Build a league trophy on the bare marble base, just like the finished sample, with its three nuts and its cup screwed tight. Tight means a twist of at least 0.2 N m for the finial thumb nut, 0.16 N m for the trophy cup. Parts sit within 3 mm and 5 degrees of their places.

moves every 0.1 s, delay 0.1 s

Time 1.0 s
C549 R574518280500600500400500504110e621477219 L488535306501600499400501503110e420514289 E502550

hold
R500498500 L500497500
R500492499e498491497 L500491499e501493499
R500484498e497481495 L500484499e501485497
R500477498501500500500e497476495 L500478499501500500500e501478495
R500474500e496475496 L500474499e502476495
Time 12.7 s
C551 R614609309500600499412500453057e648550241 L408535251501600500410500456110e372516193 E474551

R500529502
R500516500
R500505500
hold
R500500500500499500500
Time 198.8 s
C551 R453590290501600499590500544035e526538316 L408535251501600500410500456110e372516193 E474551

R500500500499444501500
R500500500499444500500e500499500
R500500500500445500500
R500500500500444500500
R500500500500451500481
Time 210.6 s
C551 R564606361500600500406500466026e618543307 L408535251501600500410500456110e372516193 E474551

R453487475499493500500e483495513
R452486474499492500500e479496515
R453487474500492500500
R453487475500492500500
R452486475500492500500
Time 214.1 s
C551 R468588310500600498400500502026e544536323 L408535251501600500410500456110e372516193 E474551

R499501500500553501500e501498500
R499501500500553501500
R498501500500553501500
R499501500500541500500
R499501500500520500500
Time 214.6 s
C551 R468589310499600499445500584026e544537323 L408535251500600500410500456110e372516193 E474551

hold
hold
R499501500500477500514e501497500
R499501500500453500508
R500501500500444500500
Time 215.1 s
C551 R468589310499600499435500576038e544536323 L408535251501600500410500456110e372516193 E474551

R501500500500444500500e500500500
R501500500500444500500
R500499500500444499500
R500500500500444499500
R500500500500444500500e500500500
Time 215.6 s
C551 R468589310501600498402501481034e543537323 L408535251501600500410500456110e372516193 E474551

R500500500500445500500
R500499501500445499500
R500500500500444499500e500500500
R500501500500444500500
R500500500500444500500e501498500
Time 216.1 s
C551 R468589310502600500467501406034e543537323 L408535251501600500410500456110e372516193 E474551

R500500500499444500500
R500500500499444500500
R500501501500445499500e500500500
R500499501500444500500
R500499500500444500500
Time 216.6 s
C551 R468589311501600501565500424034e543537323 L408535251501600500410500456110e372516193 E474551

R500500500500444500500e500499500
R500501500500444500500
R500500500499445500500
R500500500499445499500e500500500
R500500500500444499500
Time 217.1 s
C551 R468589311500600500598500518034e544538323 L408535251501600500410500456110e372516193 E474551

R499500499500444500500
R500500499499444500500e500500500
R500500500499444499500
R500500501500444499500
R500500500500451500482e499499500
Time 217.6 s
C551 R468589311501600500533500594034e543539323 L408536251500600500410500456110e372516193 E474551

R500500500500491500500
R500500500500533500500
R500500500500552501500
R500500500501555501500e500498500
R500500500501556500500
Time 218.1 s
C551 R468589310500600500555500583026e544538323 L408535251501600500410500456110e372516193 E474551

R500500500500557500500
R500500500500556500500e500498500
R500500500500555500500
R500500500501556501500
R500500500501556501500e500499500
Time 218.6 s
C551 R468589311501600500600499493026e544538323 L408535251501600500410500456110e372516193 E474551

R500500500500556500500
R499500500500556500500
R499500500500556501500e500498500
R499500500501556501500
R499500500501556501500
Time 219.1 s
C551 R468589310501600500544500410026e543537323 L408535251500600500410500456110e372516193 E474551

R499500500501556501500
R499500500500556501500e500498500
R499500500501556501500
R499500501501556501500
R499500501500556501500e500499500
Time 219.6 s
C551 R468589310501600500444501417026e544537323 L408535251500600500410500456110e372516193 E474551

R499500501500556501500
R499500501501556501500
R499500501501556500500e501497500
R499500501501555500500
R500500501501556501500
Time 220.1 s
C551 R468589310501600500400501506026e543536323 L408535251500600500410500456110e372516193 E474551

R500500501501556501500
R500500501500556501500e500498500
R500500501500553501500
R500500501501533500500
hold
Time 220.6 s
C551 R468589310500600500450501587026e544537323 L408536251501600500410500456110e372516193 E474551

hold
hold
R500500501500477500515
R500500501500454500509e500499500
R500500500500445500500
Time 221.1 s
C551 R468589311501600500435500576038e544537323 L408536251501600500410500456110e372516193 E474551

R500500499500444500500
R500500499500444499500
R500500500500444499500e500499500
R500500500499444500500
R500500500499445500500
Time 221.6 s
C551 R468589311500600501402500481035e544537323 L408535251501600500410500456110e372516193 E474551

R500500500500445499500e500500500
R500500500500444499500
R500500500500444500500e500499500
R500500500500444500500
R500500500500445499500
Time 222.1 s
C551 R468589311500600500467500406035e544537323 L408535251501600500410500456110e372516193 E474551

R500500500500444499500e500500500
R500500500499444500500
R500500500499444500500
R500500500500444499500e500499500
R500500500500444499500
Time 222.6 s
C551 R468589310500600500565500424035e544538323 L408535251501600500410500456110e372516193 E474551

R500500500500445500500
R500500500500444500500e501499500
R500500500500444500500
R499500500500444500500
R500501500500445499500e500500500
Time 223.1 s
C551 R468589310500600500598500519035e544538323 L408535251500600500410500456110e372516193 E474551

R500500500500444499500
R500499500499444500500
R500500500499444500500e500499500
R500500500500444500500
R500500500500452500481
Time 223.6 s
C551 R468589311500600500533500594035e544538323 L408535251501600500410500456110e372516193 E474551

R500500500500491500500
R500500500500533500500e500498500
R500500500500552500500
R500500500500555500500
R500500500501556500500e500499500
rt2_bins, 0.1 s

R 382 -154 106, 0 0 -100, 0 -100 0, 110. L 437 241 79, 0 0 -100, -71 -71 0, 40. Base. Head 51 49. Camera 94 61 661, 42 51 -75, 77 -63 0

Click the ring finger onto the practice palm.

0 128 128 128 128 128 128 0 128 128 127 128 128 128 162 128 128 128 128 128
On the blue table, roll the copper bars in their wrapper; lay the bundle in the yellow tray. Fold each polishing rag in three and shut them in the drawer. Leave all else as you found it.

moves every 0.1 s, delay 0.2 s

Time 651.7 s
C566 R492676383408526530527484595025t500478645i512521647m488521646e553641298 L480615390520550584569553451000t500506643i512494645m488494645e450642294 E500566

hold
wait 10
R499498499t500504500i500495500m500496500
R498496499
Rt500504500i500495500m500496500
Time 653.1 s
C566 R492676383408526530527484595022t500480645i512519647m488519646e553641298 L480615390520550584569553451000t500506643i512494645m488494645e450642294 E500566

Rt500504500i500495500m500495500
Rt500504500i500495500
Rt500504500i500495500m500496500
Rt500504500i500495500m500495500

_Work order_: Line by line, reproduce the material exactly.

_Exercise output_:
Build a league trophy on the bare marble base, just like the finished sample, with its three nuts and its cup screwed tight. Tight means a twist of at least 0.2 N m for the finial thumb nut, 0.16 N m for the trophy cup. Parts sit within 3 mm and 5 degrees of their places.

moves every 0.1 s, delay 0.1 s

Time 1.0 s
C549 R574518280500600500400500504110e621477219 L488535306501600499400501503110e420514289 E502550

hold
R500498500 L500497500
R500492499e498491497 L500491499e501493499
R500484498e497481495 L500484499e501485497
R500477498501500500500e497476495 L500478499501500500500e501478495
R500474500e496475496 L500474499e502476495
Time 12.7 s
C551 R614609309500600499412500453057e648550241 L408535251501600500410500456110e372516193 E474551

R500529502
R500516500
R500505500
hold
R500500500500499500500
Time 198.8 s
C551 R453590290501600499590500544035e526538316 L408535251501600500410500456110e372516193 E474551

R500500500499444501500
R500500500499444500500e500499500
R500500500500445500500
R500500500500444500500
R500500500500451500481
Time 210.6 s
C551 R564606361500600500406500466026e618543307 L408535251501600500410500456110e372516193 E474551

R453487475499493500500e483495513
R452486474499492500500e479496515
R453487474500492500500
R453487475500492500500
R452486475500492500500
Time 214.1 s
C551 R468588310500600498400500502026e544536323 L408535251501600500410500456110e372516193 E474551

R499501500500553501500e501498500
R499501500500553501500
R498501500500553501500
R499501500500541500500
R499501500500520500500
Time 214.6 s
C551 R468589310499600499445500584026e544537323 L408535251500600500410500456110e372516193 E474551

hold
hold
R499501500500477500514e501497500
R499501500500453500508
R500501500500444500500
Time 215.1 s
C551 R468589310499600499435500576038e544536323 L408535251501600500410500456110e372516193 E474551

R501500500500444500500e500500500
R501500500500444500500
R500499500500444499500
R500500500500444499500
R500500500500444500500e500500500
Time 215.6 s
C551 R468589310501600498402501481034e543537323 L408535251501600500410500456110e372516193 E474551

R500500500500445500500
R500499501500445499500
R500500500500444499500e500500500
R500501500500444500500
R500500500500444500500e501498500
Time 216.1 s
C551 R468589310502600500467501406034e543537323 L408535251501600500410500456110e372516193 E474551

R500500500499444500500
R500500500499444500500
R500501501500445499500e500500500
R500499501500444500500
R500499500500444500500
Time 216.6 s
C551 R468589311501600501565500424034e543537323 L408535251501600500410500456110e372516193 E474551

R500500500500444500500e500499500
R500501500500444500500
R500500500499445500500
R500500500499445499500e500500500
R500500500500444499500
Time 217.1 s
C551 R468589311500600500598500518034e544538323 L408535251501600500410500456110e372516193 E474551

R499500499500444500500
R500500499499444500500e500500500
R500500500499444499500
R500500501500444499500
R500500500500451500482e499499500
Time 217.6 s
C551 R468589311501600500533500594034e543539323 L408536251500600500410500456110e372516193 E474551

R500500500500491500500
R500500500500533500500
R500500500500552501500
R500500500501555501500e500498500
R500500500501556500500
Time 218.1 s
C551 R468589310500600500555500583026e544538323 L408535251501600500410500456110e372516193 E474551

R500500500500557500500
R500500500500556500500e500498500
R500500500500555500500
R500500500501556501500
R500500500501556501500e500499500
Time 218.6 s
C551 R468589311501600500600499493026e544538323 L408535251501600500410500456110e372516193 E474551

R500500500500556500500
R499500500500556500500
R499500500500556501500e500498500
R499500500501556501500
R499500500501556501500
Time 219.1 s
C551 R468589310501600500544500410026e543537323 L408535251500600500410500456110e372516193 E474551

R499500500501556501500
R499500500500556501500e500498500
R499500500501556501500
R499500501501556501500
R499500501500556501500e500499500
Time 219.6 s
C551 R468589310501600500444501417026e544537323 L408535251500600500410500456110e372516193 E474551

R499500501500556501500
R499500501501556501500
R499500501501556500500e501497500
R499500501501555500500
R500500501501556501500
Time 220.1 s
C551 R468589310501600500400501506026e543536323 L408535251500600500410500456110e372516193 E474551

R500500501501556501500
R500500501500556501500e500498500
R500500501500553501500
R500500501501533500500
hold
Time 220.6 s
C551 R468589310500600500450501587026e544537323 L408536251501600500410500456110e372516193 E474551

hold
hold
R500500501500477500515
R500500501500454500509e500499500
R500500500500445500500
Time 221.1 s
C551 R468589311501600500435500576038e544537323 L408536251501600500410500456110e372516193 E474551

R500500499500444500500
R500500499500444499500
R500500500500444499500e500499500
R500500500499444500500
R500500500499445500500
Time 221.6 s
C551 R468589311500600501402500481035e544537323 L408535251501600500410500456110e372516193 E474551

R500500500500445499500e500500500
R500500500500444499500
R500500500500444500500e500499500
R500500500500444500500
R500500500500445499500
Time 222.1 s
C551 R468589311500600500467500406035e544537323 L408535251501600500410500456110e372516193 E474551

R500500500500444499500e500500500
R500500500499444500500
R500500500499444500500
R500500500500444499500e500499500
R500500500500444499500
Time 222.6 s
C551 R468589310500600500565500424035e544538323 L408535251501600500410500456110e372516193 E474551

R500500500500445500500
R500500500500444500500e501499500
R500500500500444500500
R499500500500444500500
R500501500500445499500e500500500
Time 223.1 s
C551 R468589310500600500598500519035e544538323 L408535251500600500410500456110e372516193 E474551

R500500500500444499500
R500499500499444500500
R500500500499444500500e500499500
R500500500500444500500
R500500500500452500481
Time 223.6 s
C551 R468589311500600500533500594035e544538323 L408535251501600500410500456110e372516193 E474551

R500500500500491500500
R500500500500533500500e500498500
R500500500500552500500
R500500500500555500500
R500500500501556500500e500499500
rt2_bins, 0.1 s

R 382 -154 106, 0 0 -100, 0 -100 0, 110. L 437 241 79, 0 0 -100, -71 -71 0, 40. Base. Head 51 49. Camera 94 61 661, 42 51 -75, 77 -63 0

Click the ring finger onto the practice palm.

0 128 128 128 128 128 128 0 128 128 127 128 128 128 162 128 128 128 128 128
On the blue table, roll the copper bars in their wrapper; lay the bundle in the yellow tray. Fold each polishing rag in three and shut them in the drawer. Leave all else as you found it.

moves every 0.1 s, delay 0.2 s

Time 651.7 s
C566 R492676383408526530527484595025t500478645i512521647m488521646e553641298 L480615390520550584569553451000t500506643i512494645m488494645e450642294 E500566

hold
wait 10
R499498499t500504500i500495500m500496500
R498496499
Rt500504500i500495500m500496500
Time 653.1 s
C566 R492676383408526530527484595022t500480645i512519647m488519646e553641298 L480615390520550584569553451000t500506643i512494645m488494645e450642294 E500566

Rt500504500i500495500m500495500
Rt500504500i500495500
Rt500504500i500495500m500496500
Rt500504500i500495500m500495500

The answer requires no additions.